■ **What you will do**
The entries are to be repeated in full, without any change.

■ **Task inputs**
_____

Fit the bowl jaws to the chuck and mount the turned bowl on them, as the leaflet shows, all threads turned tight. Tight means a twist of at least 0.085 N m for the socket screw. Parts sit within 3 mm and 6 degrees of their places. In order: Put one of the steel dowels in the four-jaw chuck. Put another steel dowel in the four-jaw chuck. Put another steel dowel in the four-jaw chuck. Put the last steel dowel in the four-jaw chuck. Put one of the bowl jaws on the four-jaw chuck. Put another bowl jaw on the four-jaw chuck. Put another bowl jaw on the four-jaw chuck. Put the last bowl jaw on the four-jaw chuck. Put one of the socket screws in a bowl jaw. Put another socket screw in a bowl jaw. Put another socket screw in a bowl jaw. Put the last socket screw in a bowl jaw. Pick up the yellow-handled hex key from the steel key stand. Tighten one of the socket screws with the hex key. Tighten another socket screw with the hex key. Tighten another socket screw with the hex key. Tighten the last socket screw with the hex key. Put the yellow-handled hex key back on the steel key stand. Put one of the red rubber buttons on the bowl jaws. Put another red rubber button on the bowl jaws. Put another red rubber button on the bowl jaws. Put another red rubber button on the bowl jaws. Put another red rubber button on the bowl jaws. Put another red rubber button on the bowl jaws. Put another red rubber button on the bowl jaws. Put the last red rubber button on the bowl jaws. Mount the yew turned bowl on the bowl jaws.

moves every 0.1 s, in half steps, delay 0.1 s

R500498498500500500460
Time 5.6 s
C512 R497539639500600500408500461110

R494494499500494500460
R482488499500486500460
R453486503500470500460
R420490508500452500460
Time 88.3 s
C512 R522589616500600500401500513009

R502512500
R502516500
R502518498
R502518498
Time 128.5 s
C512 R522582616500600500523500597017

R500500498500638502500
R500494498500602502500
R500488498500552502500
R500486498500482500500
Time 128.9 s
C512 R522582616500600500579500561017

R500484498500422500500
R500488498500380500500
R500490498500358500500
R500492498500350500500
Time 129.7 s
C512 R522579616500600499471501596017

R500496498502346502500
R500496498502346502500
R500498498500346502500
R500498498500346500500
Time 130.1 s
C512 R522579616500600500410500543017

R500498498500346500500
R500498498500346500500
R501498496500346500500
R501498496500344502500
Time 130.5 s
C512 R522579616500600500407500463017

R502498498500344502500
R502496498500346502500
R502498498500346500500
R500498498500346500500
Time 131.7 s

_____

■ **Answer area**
Fit the bowl jaws to the chuck and mount the turned bowl on them, as the leaflet shows, all threads turned tight. Tight means a twist of at least 0.085 N m for the socket screw. Parts sit within 3 mm and 6 degrees of their places. In order: Put one of the steel dowels in the four-jaw chuck. Put another steel dowel in the four-jaw chuck. Put another steel dowel in the four-jaw chuck. Put the last steel dowel in the four-jaw chuck. Put one of the bowl jaws on the four-jaw chuck. Put another bowl jaw on the four-jaw chuck. Put another bowl jaw on the four-jaw chuck. Put the last bowl jaw on the four-jaw chuck. Put one of the socket screws in a bowl jaw. Put another socket screw in a bowl jaw. Put another socket screw in a bowl jaw. Put the last socket screw in a bowl jaw. Pick up the yellow-handled hex key from the steel key stand. Tighten one of the socket screws with the hex key. Tighten another socket screw with the hex key. Tighten another socket screw with the hex key. Tighten the last socket screw with the hex key. Put the yellow-handled hex key back on the steel key stand. Put one of the red rubber buttons on the bowl jaws. Put another red rubber button on the bowl jaws. Put another red rubber button on the bowl jaws. Put another red rubber button on the bowl jaws. Put another red rubber button on the bowl jaws. Put another red rubber button on the bowl jaws. Put another red rubber button on the bowl jaws. Put the last red rubber button on the bowl jaws. Mount the yew turned bowl on the bowl jaws.

moves every 0.1 s, in half steps, delay 0.1 s

R500498498500500500460
Time 5.6 s
C512 R497539639500600500408500461110

R494494499500494500460
R482488499500486500460
R453486503500470500460
R420490508500452500460
Time 88.3 s
C512 R522589616500600500401500513009

R502512500
R502516500
R502518498
R502518498
Time 128.5 s
C512 R522582616500600500523500597017

R500500498500638502500
R500494498500602502500
R500488498500552502500
R500486498500482500500
Time 128.9 s
C512 R522582616500600500579500561017

R500484498500422500500
R500488498500380500500
R500490498500358500500
R500492498500350500500
Time 129.7 s
C512 R522579616500600499471501596017

R500496498502346502500
R500496498502346502500
R500498498500346502500
R500498498500346500500
Time 130.1 s
C512 R522579616500600500410500543017

R500498498500346500500
R500498498500346500500
R501498496500346500500
R501498496500344502500
Time 130.5 s
C512 R522579616500600500407500463017

R502498498500344502500
R502496498500346502500
R502498498500346500500
R500498498500346500500
Time 131.7 s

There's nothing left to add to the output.